馬艷莉，段哲，梁靜靜，李素萍，丁玉峰，劉亞瓊*

(1.南陽理工學(xué)院河南省工業(yè)微生物資源與發(fā)酵技術(shù)重點實驗室，河南 南陽 473004； 2.河北農(nóng)業(yè)大學(xué) 食品科技學(xué)院，河北 保定 071000)
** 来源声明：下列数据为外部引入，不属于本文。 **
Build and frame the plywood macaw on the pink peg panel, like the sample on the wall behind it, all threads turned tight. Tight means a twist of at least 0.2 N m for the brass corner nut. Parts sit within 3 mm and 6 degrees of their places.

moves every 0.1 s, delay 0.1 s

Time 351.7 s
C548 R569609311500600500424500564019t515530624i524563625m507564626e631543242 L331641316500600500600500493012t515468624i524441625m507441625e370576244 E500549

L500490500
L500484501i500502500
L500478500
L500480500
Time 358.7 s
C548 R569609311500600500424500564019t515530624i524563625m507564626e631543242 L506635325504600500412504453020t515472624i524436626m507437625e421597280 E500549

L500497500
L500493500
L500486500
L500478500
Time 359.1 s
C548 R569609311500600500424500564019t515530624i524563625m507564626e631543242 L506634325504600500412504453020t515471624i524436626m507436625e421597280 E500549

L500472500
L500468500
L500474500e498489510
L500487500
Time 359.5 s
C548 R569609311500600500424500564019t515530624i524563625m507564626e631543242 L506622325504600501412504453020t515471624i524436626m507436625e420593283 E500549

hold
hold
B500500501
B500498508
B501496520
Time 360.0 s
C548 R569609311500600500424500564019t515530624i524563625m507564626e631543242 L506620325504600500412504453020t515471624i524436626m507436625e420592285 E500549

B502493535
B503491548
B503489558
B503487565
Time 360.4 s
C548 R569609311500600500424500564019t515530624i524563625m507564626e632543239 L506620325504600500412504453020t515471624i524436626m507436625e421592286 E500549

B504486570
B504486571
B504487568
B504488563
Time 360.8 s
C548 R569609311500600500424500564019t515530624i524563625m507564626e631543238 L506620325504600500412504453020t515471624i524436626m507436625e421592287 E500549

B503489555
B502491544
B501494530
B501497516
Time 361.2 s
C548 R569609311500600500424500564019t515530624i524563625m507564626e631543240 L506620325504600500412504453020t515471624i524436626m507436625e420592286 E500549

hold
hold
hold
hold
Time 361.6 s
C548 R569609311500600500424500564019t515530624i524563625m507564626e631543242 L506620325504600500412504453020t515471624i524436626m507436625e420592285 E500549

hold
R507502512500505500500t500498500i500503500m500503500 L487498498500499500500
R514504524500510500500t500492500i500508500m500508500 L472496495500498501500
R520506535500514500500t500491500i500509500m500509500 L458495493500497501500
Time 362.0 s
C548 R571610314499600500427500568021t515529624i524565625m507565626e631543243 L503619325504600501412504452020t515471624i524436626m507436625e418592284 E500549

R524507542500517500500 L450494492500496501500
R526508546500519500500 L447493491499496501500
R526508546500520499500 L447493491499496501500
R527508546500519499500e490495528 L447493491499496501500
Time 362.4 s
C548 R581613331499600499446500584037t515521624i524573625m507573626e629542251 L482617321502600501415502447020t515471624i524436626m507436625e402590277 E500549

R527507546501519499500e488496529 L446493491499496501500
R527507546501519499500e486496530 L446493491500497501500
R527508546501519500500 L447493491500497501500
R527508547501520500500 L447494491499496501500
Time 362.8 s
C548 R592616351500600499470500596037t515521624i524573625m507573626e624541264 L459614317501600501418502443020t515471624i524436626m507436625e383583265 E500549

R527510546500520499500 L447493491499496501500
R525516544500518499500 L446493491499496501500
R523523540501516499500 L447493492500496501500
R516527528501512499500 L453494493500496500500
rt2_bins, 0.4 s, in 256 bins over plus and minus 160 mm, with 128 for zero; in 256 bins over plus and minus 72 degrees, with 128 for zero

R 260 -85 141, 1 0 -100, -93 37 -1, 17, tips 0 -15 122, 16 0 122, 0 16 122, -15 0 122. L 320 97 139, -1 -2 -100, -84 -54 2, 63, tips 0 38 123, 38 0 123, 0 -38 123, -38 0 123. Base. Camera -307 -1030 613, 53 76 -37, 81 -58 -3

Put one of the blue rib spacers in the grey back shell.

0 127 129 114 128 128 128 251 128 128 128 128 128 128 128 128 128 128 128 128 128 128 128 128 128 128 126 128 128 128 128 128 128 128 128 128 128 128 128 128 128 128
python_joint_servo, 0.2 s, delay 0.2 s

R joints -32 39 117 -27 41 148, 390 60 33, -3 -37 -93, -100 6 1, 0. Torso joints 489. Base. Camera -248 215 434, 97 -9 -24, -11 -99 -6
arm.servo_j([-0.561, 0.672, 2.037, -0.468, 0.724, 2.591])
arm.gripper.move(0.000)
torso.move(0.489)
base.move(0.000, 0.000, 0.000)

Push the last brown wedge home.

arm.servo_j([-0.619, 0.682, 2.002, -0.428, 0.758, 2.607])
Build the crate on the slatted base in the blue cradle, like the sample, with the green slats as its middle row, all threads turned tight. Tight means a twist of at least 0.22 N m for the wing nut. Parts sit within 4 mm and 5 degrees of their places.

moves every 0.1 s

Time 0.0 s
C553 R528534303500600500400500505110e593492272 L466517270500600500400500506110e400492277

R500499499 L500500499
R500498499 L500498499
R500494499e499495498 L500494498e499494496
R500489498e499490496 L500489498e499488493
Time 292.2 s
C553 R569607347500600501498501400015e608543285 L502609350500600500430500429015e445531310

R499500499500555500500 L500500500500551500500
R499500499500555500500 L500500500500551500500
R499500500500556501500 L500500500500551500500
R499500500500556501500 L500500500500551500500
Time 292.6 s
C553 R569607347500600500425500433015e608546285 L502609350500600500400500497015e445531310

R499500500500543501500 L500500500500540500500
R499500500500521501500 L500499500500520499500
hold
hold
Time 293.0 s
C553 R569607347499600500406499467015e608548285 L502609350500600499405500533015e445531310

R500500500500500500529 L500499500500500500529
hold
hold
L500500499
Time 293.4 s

益生菌是通過改善宿主微生態(tài)環(huán)境，提高宿主健康水平的一類有益微生物。丁酸梭菌是近年來備受關(guān)注的有利于人體健康的微生物，研究表明，丁酸梭菌可以改善腸道菌群，提高人體免疫力，預(yù)防惡性腫瘤發(fā)生[1-3]，但其主要代謝產(chǎn)物丁酸通常呈現(xiàn)臭味，容易破壞食品風(fēng)味，導(dǎo)致丁酸梭菌不能廣泛應(yīng)用于食品生產(chǎn)，然而，丁酸是青方腐乳的關(guān)鍵風(fēng)味物質(zhì)，對青方腐乳風(fēng)味有積極貢獻作用[4]，因此青方腐乳可作為丁酸梭菌的良好載體。乳酸菌是目前食品中廣泛應(yīng)用的益生菌[5,6]，研究表明，在腐乳后發(fā)酵過程中，乳酸菌對促進產(chǎn)品風(fēng)味起重要作用[7]。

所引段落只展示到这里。